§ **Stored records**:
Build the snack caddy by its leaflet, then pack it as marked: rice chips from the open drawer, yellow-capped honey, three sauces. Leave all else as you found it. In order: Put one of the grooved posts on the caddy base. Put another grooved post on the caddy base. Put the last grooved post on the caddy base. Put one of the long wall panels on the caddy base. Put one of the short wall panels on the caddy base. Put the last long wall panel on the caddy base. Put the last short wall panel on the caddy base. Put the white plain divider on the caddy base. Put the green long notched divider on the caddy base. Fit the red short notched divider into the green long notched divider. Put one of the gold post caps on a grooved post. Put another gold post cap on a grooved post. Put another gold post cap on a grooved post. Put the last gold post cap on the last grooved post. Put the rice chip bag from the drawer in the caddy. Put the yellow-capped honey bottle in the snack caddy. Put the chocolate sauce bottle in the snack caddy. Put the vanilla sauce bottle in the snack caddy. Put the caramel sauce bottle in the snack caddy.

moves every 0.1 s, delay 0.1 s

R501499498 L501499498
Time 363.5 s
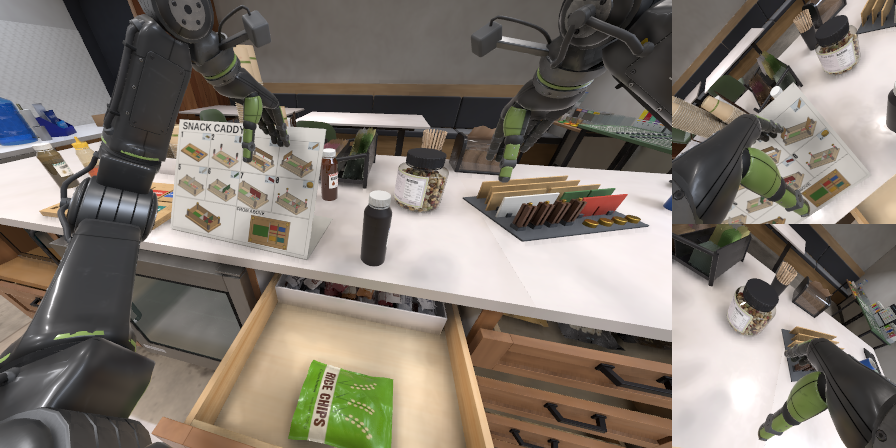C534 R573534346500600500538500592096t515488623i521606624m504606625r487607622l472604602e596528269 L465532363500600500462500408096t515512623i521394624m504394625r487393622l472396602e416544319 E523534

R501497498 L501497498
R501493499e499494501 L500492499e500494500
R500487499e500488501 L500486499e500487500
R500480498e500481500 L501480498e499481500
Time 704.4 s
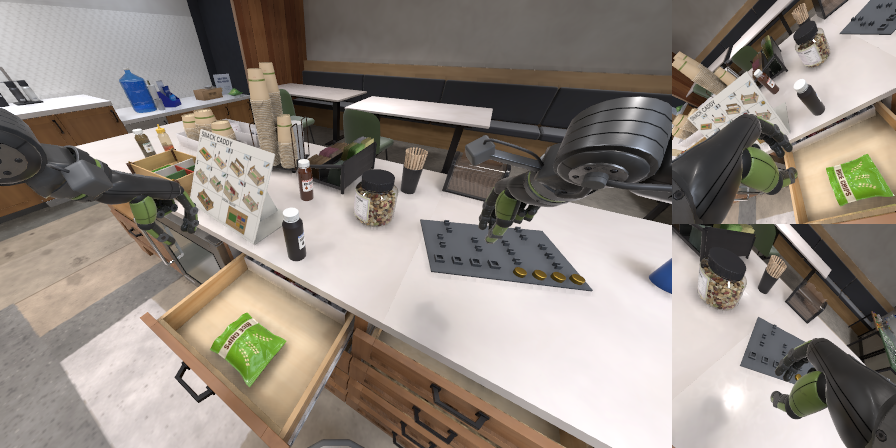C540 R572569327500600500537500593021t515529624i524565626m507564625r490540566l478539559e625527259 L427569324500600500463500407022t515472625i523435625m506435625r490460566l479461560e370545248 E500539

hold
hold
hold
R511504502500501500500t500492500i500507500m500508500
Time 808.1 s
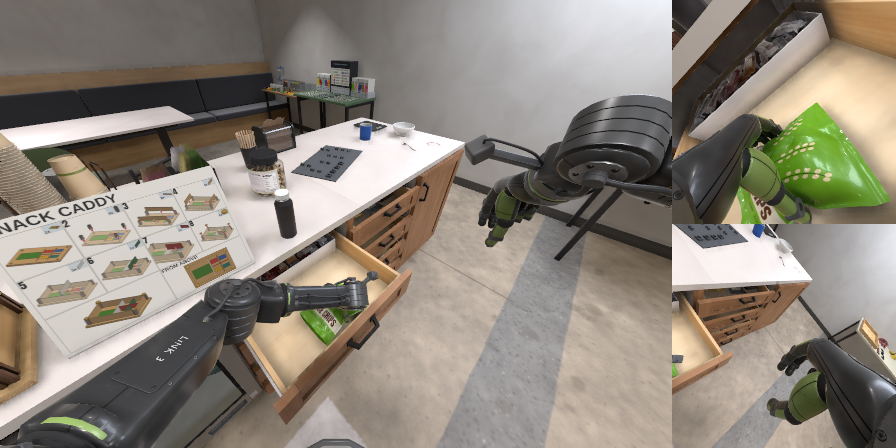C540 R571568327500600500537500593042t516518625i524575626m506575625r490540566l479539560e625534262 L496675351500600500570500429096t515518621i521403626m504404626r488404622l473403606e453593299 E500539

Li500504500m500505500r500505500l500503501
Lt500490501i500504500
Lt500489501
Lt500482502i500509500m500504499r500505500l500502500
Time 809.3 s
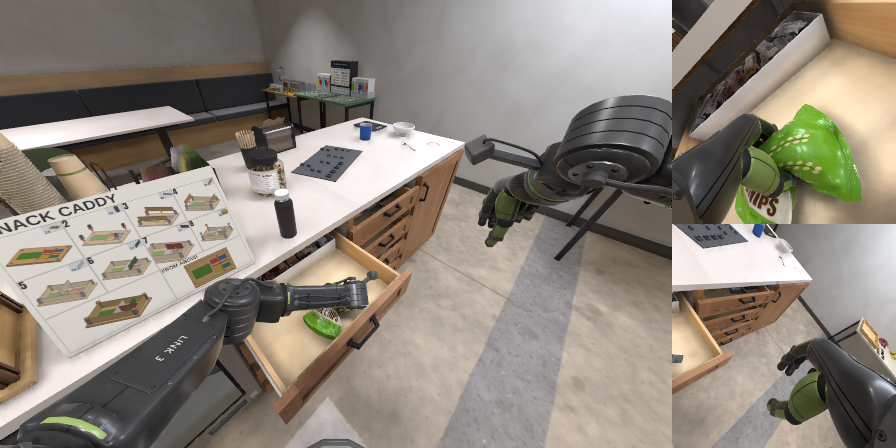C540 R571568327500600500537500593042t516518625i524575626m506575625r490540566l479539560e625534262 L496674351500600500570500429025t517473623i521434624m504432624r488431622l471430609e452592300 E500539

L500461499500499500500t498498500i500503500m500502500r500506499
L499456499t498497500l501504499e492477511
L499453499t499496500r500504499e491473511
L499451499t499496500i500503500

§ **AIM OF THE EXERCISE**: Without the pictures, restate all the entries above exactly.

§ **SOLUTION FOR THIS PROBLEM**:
Build the snack caddy by its leaflet, then pack it as marked: rice chips from the open drawer, yellow-capped honey, three sauces. Leave all else as you found it. In order: Put one of the grooved posts on the caddy base. Put another grooved post on the caddy base. Put the last grooved post on the caddy base. Put one of the long wall panels on the caddy base. Put one of the short wall panels on the caddy base. Put the last long wall panel on the caddy base. Put the last short wall panel on the caddy base. Put the white plain divider on the caddy base. Put the green long notched divider on the caddy base. Fit the red short notched divider into the green long notched divider. Put one of the gold post caps on a grooved post. Put another gold post cap on a grooved post. Put another gold post cap on a grooved post. Put the last gold post cap on the last grooved post. Put the rice chip bag from the drawer in the caddy. Put the yellow-capped honey bottle in the snack caddy. Put the chocolate sauce bottle in the snack caddy. Put the vanilla sauce bottle in the snack caddy. Put the caramel sauce bottle in the snack caddy.

moves every 0.1 s, delay 0.1 s

R501499498 L501499498
Time 363.5 s
C534 R573534346500600500538500592096t515488623i521606624m504606625r487607622l472604602e596528269 L465532363500600500462500408096t515512623i521394624m504394625r487393622l472396602e416544319 E523534

R501497498 L501497498
R501493499e499494501 L500492499e500494500
R500487499e500488501 L500486499e500487500
R500480498e500481500 L501480498e499481500
Time 704.4 s
C540 R572569327500600500537500593021t515529624i524565626m507564625r490540566l478539559e625527259 L427569324500600500463500407022t515472625i523435625m506435625r490460566l479461560e370545248 E500539

hold
hold
hold
R511504502500501500500t500492500i500507500m500508500
Time 808.1 s
C540 R571568327500600500537500593042t516518625i524575626m506575625r490540566l479539560e625534262 L496675351500600500570500429096t515518621i521403626m504404626r488404622l473403606e453593299 E500539

Li500504500m500505500r500505500l500503501
Lt500490501i500504500
Lt500489501
Lt500482502i500509500m500504499r500505500l500502500
Time 809.3 s
C540 R571568327500600500537500593042t516518625i524575626m506575625r490540566l479539560e625534262 L496674351500600500570500429025t517473623i521434624m504432624r488431622l471430609e452592300 E500539

L500461499500499500500t498498500i500503500m500502500r500506499
L499456499t498497500l501504499e492477511
L499453499t499496500r500504499e491473511
L499451499t499496500i500503500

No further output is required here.